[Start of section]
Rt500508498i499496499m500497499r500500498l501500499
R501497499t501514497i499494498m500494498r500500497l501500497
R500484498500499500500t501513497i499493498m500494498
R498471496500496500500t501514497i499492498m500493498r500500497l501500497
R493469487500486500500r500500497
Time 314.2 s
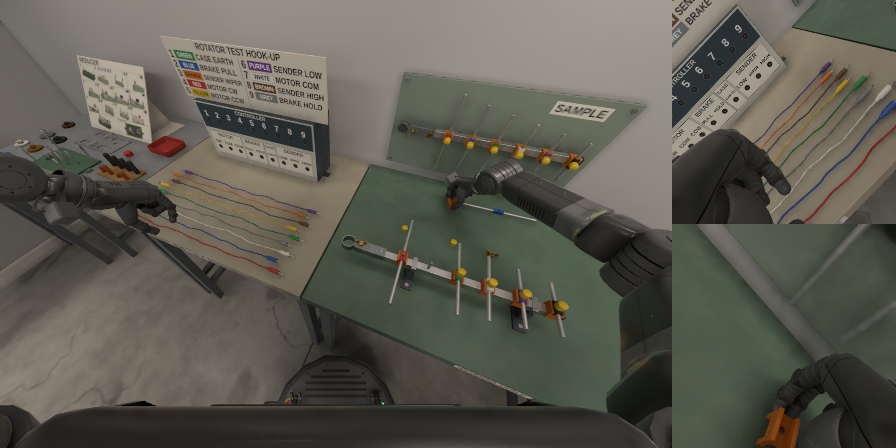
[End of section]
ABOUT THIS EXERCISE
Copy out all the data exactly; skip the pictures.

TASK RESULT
Rt500508498i499496499m500497499r500500498l501500499
R501497499t501514497i499494498m500494498r500500497l501500497
R500484498500499500500t501513497i499493498m500494498
R498471496500496500500t501514497i499492498m500493498r500500497l501500497
R493469487500486500500r500500497
Time 314.2 s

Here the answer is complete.